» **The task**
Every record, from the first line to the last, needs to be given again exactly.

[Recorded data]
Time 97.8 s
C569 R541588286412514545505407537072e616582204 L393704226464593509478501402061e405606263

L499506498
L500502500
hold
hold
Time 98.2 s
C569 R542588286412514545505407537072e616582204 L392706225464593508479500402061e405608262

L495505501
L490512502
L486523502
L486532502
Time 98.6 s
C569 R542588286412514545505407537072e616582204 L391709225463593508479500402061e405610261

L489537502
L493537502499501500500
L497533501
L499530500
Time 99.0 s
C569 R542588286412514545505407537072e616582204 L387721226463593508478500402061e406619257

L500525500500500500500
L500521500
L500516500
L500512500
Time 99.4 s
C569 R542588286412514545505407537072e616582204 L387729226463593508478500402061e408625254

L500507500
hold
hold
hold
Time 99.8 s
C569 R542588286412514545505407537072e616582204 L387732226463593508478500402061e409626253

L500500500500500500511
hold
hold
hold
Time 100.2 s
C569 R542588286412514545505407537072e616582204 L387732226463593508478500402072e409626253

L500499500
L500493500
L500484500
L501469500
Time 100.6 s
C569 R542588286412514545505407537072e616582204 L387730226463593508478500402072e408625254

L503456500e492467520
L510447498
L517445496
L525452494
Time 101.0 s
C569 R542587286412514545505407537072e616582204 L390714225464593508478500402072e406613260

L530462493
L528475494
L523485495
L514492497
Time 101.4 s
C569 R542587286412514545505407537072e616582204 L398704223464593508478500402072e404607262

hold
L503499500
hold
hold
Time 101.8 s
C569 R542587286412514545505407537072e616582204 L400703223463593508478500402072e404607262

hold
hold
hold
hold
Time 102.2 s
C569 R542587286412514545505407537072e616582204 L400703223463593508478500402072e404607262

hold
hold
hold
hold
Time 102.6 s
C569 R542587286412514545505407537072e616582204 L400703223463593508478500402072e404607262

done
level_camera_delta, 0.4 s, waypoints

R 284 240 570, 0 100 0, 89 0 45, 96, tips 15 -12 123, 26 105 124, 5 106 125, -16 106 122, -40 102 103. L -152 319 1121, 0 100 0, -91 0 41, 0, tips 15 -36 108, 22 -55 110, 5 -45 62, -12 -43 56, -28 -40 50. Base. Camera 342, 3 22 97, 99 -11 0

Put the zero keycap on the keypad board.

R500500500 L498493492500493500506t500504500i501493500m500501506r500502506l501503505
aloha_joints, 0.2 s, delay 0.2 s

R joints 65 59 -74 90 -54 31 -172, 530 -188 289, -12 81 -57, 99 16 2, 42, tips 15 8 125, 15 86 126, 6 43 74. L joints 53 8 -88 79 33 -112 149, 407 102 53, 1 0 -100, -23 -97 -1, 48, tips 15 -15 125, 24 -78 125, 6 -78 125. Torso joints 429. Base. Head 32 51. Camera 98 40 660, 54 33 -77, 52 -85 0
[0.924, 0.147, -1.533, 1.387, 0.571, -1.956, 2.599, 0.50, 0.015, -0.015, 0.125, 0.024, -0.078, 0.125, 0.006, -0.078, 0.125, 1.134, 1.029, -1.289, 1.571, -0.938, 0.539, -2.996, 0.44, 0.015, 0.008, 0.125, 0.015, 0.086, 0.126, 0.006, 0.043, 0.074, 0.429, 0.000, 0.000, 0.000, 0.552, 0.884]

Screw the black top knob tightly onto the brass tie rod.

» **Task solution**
Time 97.8 s
C569 R541588286412514545505407537072e616582204 L393704226464593509478501402061e405606263

L499506498
L500502500
hold
hold
Time 98.2 s
C569 R542588286412514545505407537072e616582204 L392706225464593508479500402061e405608262

L495505501
L490512502
L486523502
L486532502
Time 98.6 s
C569 R542588286412514545505407537072e616582204 L391709225463593508479500402061e405610261

L489537502
L493537502499501500500
L497533501
L499530500
Time 99.0 s
C569 R542588286412514545505407537072e616582204 L387721226463593508478500402061e406619257

L500525500500500500500
L500521500
L500516500
L500512500
Time 99.4 s
C569 R542588286412514545505407537072e616582204 L387729226463593508478500402061e408625254

L500507500
hold
hold
hold
Time 99.8 s
C569 R542588286412514545505407537072e616582204 L387732226463593508478500402061e409626253

L500500500500500500511
hold
hold
hold
Time 100.2 s
C569 R542588286412514545505407537072e616582204 L387732226463593508478500402072e409626253

L500499500
L500493500
L500484500
L501469500
Time 100.6 s
C569 R542588286412514545505407537072e616582204 L387730226463593508478500402072e408625254

L503456500e492467520
L510447498
L517445496
L525452494
Time 101.0 s
C569 R542587286412514545505407537072e616582204 L390714225464593508478500402072e406613260

L530462493
L528475494
L523485495
L514492497
Time 101.4 s
C569 R542587286412514545505407537072e616582204 L398704223464593508478500402072e404607262

hold
L503499500
hold
hold
Time 101.8 s
C569 R542587286412514545505407537072e616582204 L400703223463593508478500402072e404607262

hold
hold
hold
hold
Time 102.2 s
C569 R542587286412514545505407537072e616582204 L400703223463593508478500402072e404607262

hold
hold
hold
hold
Time 102.6 s
C569 R542587286412514545505407537072e616582204 L400703223463593508478500402072e404607262

done
level_camera_delta, 0.4 s, waypoints

R 284 240 570, 0 100 0, 89 0 45, 96, tips 15 -12 123, 26 105 124, 5 106 125, -16 106 122, -40 102 103. L -152 319 1121, 0 100 0, -91 0 41, 0, tips 15 -36 108, 22 -55 110, 5 -45 62, -12 -43 56, -28 -40 50. Base. Camera 342, 3 22 97, 99 -11 0

Put the zero keycap on the keypad board.

R500500500 L498493492500493500506t500504500i501493500m500501506r500502506l501503505
aloha_joints, 0.2 s, delay 0.2 s

R joints 65 59 -74 90 -54 31 -172, 530 -188 289, -12 81 -57, 99 16 2, 42, tips 15 8 125, 15 86 126, 6 43 74. L joints 53 8 -88 79 33 -112 149, 407 102 53, 1 0 -100, -23 -97 -1, 48, tips 15 -15 125, 24 -78 125, 6 -78 125. Torso joints 429. Base. Head 32 51. Camera 98 40 660, 54 33 -77, 52 -85 0
[0.924, 0.147, -1.533, 1.387, 0.571, -1.956, 2.599, 0.50, 0.015, -0.015, 0.125, 0.024, -0.078, 0.125, 0.006, -0.078, 0.125, 1.134, 1.029, -1.289, 1.571, -0.938, 0.539, -2.996, 0.44, 0.015, 0.008, 0.125, 0.015, 0.086, 0.126, 0.006, 0.043, 0.074, 0.429, 0.000, 0.000, 0.000, 0.552, 0.884]

Screw the black top knob tightly onto the brass tie rod.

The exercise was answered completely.